Finissons-en avec l’illusion que produisent les mots et les apparences. L’économie des frais de perception est certes à l’avantage de l’impôt direct. Il peut se défendre par une simplicité relative, qui n’est pas toujours, mais qui peut être parfois une supériorité réelle ; mais est-il toujours plus proportionnel et toujours plus doux pour les travailleurs ? Parmi ceux-ci, il faut placer les petits fonctionnaires et les petits entrepreneurs, ainsi que la masse un peu besoigneuse qui comprend les petits rentiers.

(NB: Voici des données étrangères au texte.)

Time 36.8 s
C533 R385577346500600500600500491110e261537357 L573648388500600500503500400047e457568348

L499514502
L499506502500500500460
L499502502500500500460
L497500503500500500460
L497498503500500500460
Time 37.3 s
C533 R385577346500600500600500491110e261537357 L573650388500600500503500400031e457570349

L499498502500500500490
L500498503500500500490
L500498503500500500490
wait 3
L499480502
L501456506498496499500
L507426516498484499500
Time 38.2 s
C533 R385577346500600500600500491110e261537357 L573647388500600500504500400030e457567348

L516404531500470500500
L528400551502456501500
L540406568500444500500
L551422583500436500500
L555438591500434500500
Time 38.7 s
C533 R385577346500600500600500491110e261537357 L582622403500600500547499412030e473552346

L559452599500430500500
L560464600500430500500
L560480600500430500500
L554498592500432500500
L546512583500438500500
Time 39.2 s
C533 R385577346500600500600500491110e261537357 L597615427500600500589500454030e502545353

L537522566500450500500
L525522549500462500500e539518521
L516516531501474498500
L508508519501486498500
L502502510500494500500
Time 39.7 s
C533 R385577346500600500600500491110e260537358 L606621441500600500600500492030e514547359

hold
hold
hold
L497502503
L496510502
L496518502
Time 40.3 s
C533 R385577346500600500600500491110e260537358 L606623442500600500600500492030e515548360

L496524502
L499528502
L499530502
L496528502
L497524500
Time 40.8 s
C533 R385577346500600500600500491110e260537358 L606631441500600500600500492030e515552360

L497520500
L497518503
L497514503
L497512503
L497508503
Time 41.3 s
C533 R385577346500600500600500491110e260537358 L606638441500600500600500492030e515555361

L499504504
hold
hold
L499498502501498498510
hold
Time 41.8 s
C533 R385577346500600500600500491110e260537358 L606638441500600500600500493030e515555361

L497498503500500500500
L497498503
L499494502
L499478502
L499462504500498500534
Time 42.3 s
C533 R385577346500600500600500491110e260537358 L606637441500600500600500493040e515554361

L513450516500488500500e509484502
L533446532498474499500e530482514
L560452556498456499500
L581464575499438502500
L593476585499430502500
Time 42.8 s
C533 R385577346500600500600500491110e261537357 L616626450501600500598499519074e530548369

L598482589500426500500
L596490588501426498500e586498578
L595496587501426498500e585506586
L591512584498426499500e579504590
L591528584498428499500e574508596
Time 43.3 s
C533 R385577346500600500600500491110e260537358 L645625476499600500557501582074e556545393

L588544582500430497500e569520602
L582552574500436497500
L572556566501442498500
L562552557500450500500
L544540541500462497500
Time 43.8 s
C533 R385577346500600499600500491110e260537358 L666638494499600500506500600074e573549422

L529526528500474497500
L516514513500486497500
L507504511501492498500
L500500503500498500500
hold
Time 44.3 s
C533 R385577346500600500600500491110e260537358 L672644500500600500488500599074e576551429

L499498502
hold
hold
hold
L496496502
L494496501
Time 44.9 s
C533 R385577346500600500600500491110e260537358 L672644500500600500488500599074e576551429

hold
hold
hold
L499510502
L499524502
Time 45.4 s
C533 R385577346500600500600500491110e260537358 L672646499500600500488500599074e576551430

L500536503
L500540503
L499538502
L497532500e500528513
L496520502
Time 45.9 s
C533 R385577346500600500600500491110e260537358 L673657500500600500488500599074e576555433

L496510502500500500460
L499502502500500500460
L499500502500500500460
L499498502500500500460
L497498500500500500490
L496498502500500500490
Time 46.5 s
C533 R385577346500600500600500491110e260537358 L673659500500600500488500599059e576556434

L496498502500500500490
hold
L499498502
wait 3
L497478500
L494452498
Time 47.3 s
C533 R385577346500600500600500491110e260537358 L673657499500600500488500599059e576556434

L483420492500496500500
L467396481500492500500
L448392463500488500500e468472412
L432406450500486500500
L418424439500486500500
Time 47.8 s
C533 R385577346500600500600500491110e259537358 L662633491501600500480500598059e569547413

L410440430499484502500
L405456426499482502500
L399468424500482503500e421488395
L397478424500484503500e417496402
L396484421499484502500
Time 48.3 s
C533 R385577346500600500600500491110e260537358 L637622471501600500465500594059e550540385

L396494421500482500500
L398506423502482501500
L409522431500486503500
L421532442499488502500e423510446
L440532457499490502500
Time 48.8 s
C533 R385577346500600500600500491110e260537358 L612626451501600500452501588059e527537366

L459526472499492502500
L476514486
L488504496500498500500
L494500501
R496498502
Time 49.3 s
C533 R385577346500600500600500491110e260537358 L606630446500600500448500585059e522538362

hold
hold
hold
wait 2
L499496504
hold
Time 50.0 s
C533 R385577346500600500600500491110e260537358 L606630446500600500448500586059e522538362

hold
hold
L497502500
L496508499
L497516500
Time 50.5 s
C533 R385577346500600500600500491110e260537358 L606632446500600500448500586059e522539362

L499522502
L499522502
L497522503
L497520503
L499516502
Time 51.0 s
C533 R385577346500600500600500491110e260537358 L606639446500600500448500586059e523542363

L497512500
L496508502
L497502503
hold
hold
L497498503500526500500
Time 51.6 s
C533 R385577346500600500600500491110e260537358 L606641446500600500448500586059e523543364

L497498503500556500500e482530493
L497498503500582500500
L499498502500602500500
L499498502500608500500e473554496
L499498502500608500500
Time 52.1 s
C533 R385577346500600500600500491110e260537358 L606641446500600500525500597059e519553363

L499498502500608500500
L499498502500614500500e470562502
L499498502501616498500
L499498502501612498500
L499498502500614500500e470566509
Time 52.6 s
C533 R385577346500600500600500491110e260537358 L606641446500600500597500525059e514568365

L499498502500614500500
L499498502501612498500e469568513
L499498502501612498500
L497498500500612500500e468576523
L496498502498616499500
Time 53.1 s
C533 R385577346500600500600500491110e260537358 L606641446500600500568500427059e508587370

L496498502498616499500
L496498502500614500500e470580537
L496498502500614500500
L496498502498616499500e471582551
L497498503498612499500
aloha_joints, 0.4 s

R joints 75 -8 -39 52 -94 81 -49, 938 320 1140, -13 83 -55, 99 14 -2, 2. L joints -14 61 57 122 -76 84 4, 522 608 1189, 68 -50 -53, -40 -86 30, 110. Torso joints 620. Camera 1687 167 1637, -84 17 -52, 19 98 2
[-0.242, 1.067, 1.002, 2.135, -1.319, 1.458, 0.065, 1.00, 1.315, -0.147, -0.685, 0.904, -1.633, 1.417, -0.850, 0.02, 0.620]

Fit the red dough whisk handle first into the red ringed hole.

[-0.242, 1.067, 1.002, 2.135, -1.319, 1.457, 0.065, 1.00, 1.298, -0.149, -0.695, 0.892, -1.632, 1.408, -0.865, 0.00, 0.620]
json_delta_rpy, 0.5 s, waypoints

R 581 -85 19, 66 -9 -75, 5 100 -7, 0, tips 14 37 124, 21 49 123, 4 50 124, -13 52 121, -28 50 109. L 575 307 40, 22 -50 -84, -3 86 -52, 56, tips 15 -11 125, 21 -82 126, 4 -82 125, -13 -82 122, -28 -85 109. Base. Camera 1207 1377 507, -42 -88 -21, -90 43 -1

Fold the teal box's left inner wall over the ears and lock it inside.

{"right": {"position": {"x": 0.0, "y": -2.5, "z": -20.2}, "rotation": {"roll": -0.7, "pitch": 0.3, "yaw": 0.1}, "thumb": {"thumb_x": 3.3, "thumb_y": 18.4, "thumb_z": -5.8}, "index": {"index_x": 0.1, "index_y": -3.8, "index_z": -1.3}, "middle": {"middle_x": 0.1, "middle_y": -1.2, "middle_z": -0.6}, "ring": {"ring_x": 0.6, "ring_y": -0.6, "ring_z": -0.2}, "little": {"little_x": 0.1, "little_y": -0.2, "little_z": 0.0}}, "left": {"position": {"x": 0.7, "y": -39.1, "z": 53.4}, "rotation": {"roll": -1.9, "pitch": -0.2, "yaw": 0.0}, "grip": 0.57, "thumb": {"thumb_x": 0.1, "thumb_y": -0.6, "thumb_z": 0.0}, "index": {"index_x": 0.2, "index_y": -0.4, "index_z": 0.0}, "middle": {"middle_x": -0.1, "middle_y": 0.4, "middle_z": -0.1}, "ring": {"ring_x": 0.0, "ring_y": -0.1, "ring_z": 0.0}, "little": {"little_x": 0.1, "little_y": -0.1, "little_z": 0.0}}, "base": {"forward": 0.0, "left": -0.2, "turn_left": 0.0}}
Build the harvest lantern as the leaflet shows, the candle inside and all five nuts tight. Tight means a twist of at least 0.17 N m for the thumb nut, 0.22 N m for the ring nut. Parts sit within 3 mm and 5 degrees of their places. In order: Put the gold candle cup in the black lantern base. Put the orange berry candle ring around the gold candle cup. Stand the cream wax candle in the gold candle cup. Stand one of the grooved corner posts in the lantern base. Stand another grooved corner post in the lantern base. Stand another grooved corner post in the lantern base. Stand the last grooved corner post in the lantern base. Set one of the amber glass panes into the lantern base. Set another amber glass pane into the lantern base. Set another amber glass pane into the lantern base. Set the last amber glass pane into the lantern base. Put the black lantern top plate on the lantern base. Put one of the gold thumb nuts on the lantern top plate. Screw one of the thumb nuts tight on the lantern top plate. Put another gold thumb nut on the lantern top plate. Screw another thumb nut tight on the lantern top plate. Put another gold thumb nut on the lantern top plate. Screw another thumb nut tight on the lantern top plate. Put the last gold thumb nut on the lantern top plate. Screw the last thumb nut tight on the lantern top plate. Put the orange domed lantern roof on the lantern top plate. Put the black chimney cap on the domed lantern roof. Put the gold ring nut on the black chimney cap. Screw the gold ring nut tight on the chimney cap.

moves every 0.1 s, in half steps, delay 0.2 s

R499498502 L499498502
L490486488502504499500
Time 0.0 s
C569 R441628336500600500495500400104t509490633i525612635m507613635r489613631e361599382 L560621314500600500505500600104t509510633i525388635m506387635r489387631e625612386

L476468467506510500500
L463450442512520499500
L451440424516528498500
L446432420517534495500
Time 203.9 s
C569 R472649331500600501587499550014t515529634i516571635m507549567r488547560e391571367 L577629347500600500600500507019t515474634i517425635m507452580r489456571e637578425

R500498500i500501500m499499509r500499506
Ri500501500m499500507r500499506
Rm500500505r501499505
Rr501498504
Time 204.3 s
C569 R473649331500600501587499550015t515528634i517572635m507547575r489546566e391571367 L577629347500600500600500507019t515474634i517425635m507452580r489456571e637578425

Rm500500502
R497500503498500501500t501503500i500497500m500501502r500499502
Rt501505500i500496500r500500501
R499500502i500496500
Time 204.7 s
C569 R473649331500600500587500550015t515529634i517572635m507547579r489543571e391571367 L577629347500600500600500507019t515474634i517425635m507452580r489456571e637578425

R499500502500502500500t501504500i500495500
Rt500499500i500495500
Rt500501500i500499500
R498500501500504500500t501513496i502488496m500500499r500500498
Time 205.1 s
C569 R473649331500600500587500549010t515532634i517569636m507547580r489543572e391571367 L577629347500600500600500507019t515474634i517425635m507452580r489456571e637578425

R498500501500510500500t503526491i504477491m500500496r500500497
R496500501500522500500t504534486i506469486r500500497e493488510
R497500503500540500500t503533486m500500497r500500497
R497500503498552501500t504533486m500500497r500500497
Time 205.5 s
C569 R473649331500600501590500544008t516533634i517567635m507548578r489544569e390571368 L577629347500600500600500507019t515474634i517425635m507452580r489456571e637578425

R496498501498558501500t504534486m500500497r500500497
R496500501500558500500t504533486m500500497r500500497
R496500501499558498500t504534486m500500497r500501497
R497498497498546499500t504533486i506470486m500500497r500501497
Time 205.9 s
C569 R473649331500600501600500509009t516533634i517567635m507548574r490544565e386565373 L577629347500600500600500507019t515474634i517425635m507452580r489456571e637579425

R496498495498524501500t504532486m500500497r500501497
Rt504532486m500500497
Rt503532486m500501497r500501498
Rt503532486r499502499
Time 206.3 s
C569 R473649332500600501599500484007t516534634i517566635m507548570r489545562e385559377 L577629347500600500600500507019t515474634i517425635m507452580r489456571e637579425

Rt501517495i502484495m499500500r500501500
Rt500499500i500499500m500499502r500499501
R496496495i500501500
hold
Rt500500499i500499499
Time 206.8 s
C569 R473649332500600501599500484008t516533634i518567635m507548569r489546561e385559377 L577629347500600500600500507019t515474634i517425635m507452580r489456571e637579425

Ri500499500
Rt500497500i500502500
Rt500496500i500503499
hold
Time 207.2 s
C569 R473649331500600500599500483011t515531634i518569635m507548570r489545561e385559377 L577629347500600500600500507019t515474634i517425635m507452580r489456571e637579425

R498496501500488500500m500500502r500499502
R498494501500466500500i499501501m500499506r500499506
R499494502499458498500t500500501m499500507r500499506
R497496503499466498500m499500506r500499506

Que l’impôt direct soit payé ou seulement avancé par le producteur pauvre, qui se le fait dans le second cas rembourser par des consommateurs le plus souvent pauvres eux-mêmes, ce sont toujours les pauvres qui paient. Or quel moyen a-t-on de prévenir ou d’empêcher ces effets de la loi de l’offre et de la demande ? En ce sens, une addition à la patente ne serait guère démocratiquement préférable à telle taxe indirecte, mutile d’ajouter qu’une addition à l’impôt des portes et fenêtres, déjà si critiquable, ne serait ni populaire ni proportionnelle au revenu des familles. Et comment croire qu’on arriverait mieux que par les taxes indirectes à établir un impôt démocratique en surtaxant les actions et obligations des entreprises industrielles divisées en petites coupures entre les mains des petits capitalistes !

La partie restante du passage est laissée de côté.